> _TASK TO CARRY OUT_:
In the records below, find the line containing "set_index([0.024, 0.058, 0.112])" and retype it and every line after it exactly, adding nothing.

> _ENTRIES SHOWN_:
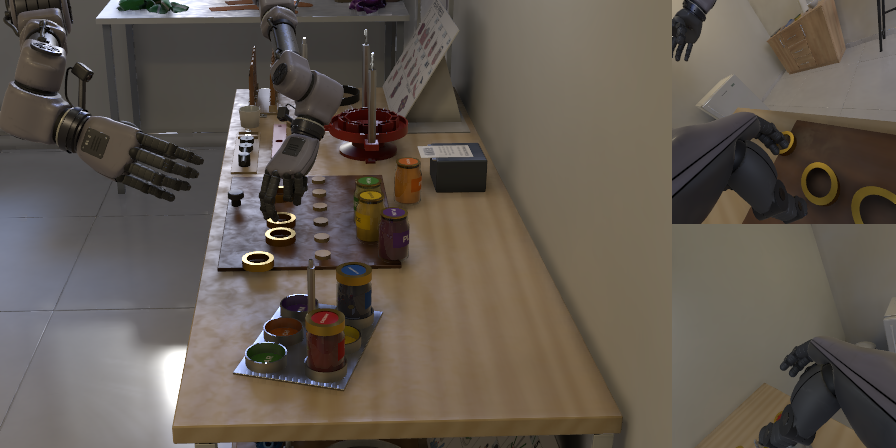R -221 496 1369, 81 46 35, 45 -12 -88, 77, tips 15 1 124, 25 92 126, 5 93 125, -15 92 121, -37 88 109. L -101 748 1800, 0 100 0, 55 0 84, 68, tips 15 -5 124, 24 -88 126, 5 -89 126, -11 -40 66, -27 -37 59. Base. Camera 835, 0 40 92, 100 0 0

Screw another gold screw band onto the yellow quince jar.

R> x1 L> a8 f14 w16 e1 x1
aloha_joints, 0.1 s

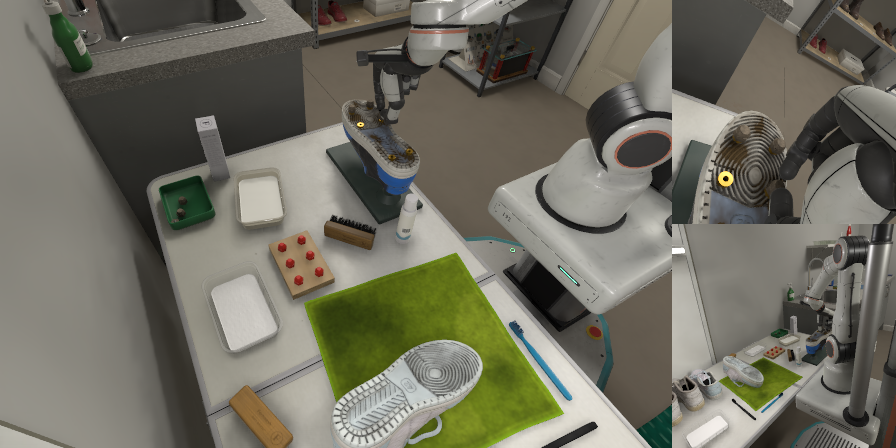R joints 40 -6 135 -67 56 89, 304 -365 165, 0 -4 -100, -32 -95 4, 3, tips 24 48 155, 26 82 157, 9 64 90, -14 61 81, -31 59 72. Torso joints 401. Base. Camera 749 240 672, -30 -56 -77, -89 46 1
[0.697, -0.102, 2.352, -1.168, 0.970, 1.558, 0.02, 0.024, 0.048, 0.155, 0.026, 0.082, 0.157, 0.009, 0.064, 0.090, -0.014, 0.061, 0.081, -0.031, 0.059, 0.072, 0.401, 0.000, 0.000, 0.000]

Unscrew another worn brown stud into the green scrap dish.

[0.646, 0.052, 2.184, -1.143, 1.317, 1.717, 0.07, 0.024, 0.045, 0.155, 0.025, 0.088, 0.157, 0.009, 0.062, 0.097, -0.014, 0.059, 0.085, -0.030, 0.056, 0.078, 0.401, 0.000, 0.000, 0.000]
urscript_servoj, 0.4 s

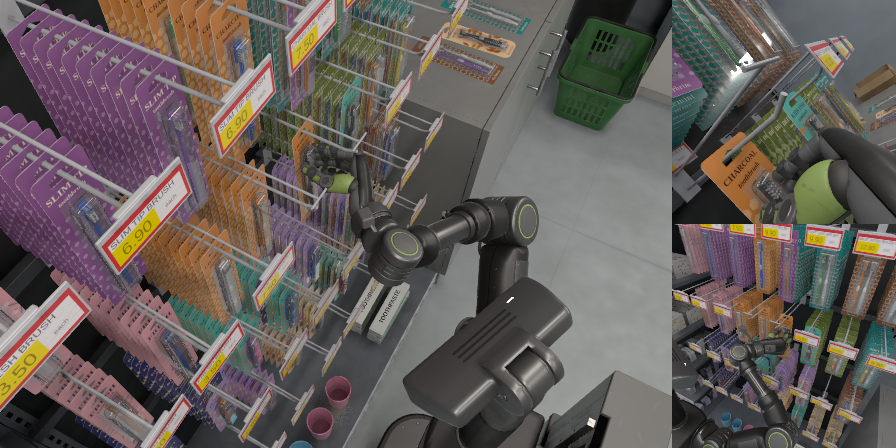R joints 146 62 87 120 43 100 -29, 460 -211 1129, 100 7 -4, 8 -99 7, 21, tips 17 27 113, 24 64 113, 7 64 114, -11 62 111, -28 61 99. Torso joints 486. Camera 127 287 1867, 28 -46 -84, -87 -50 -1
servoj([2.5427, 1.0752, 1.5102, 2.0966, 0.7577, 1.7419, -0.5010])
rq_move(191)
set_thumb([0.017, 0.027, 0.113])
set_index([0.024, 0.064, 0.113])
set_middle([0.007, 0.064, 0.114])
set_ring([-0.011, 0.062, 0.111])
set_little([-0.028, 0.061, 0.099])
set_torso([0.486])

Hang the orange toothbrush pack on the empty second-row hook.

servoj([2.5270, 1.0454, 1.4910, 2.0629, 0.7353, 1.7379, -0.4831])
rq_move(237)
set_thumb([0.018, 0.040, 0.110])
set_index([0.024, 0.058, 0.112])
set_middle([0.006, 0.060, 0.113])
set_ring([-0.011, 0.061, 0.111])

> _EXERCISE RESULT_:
set_index([0.024, 0.058, 0.112])
set_middle([0.006, 0.060, 0.113])
set_ring([-0.011, 0.061, 0.111])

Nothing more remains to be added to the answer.